A first object of the new ATM as an operational model is to maintain the same accuracy of JMA-GATM and RATM predictions. In particular, to precisely predict the atmospheric transport phenomena near ground surface, suitable treatments of model terrain in terms of z-coordinate are primary subjects. A technical platform, such as visualization and verification tools, is also needed. We are going to publish the documentation of the JMA-ATM in the Technical Reports of the MRI in 2020. Furthermore, for the purpose of accuracy improvement of the JMA-ATM prediction, we are planning to implement processes of aggregation and resuspension, in addition to joining the data assimilation system for volcanic ash that observed by weather radars (e.g., Sato et al., 2019) and so on.

References
Ishii, K., T. Shimbori, E. Sato, Y. Hayashi, T. Tokumoto, K. Fukui, A. Hashimoto, 2017: Development of a volcanic ash data assimilation system for atmospheric transport model. Proc. JpGU-AGU Joint Meeting, MIS02-P02.

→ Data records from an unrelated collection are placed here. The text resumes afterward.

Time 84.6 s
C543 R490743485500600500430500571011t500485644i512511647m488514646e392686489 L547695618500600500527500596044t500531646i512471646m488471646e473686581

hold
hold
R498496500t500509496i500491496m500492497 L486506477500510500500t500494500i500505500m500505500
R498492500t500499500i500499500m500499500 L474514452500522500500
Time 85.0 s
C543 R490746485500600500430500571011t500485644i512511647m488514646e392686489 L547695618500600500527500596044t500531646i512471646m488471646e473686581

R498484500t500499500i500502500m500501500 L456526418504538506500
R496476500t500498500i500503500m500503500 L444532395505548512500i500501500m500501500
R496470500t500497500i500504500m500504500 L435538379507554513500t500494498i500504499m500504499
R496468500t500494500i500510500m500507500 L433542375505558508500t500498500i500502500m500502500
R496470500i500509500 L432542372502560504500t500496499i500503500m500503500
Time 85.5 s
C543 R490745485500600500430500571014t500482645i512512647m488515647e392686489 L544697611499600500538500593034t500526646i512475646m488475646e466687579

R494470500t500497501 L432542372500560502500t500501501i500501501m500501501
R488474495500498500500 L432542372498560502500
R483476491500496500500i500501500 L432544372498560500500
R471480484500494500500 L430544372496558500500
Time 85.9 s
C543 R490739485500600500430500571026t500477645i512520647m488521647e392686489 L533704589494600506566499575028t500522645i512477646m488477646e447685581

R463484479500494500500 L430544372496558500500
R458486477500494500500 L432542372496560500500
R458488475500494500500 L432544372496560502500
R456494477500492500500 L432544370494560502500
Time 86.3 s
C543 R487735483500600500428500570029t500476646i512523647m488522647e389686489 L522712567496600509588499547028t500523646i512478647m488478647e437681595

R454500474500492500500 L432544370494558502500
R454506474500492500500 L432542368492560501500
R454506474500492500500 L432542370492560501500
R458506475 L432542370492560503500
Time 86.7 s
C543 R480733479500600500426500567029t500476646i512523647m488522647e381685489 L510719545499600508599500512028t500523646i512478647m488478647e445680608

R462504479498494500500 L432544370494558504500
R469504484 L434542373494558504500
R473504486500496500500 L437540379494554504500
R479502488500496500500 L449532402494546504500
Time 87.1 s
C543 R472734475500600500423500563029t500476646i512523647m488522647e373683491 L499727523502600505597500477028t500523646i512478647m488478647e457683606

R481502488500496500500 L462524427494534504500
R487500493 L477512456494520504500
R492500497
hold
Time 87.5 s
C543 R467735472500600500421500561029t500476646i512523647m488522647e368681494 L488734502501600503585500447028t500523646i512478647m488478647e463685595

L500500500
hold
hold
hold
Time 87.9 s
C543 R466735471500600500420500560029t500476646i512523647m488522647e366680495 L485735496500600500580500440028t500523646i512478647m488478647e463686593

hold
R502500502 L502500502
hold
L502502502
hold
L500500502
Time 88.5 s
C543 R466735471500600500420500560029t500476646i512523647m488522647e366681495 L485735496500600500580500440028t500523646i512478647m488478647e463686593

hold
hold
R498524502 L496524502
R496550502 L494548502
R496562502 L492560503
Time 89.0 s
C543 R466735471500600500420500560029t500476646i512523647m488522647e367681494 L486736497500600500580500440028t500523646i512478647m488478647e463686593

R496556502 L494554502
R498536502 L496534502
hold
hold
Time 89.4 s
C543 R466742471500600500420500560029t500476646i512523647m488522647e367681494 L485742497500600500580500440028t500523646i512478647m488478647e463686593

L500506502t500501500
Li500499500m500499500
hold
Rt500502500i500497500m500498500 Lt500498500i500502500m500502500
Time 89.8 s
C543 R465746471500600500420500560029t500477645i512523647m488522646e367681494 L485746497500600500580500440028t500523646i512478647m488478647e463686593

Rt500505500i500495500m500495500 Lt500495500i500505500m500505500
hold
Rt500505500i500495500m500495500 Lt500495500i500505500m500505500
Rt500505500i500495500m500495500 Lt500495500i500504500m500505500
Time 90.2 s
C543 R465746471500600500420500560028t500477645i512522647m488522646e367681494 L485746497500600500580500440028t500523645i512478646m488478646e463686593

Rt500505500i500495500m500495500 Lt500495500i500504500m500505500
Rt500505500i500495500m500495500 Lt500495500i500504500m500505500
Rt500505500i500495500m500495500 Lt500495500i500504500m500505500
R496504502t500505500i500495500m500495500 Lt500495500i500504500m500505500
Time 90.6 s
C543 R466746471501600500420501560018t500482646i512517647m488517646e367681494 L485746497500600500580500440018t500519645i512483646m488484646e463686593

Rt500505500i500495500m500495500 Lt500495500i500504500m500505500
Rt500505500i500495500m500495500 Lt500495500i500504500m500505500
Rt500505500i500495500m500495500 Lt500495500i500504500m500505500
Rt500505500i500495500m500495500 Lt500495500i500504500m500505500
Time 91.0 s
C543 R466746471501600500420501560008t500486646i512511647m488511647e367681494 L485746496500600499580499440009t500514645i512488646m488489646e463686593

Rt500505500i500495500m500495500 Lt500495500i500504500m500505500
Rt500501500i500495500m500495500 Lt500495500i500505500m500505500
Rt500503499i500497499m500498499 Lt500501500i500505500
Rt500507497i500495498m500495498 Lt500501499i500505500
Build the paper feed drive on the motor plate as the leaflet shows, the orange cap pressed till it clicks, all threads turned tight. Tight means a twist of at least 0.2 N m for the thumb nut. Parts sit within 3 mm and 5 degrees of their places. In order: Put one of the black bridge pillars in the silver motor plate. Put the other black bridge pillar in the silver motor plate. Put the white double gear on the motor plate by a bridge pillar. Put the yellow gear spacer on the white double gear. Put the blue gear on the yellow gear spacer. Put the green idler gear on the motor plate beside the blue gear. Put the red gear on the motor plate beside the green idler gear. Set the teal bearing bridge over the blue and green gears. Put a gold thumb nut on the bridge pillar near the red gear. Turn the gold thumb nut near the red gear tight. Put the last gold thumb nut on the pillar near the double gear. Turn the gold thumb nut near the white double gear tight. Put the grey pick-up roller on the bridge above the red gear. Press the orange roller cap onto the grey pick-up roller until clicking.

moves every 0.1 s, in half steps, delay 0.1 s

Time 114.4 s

Forecast Department/JMA, 2014: Separate Volume of Annual Report of Numerical Prediction Division, 60, 151 p. https://www.jma.go.jp/jma/kishou/books/nwpreport/60/No60_all.pdf
Forecast Department/JMA, 2017: Separate Volume of Annual Report of Numerical Prediction Division, 63, 108 p. https://www.jma.go.jp/jma/kishou/books/nwpreport/63/No63_all.pdf
Muroi, C., E. Toyoda, H. Yoshimura, M. Hosaka and M. Sugi, 2002: Standard coding rule. Tenki, 49, 91-95.
Sato, E., R. Semba, K. Fukui and T. Shimbori, 2019: Volcanic ash plume observation by polarimetric radar on cloudy/rainy conditions. Part II. Proc. Meteor. Soc. Japan.
Shimbori, T., 2016: Tephra Transport: Modeling and Forecasting. Bull. Volcanol. Soc. Japan, 61, 399-427.
Shimbori, T., Y. Hayashi, Y. Fujiwara, K. Matsuda, K. Ishii, E. Sato and T. Tokumoto, 2016: Applying the ASUCA GPVs to the JMA Regional Atmospheric Transport Model for the operational Volcanic Ash Fall Forecasts. Proc. Volcanol. Soc. Japan, 189.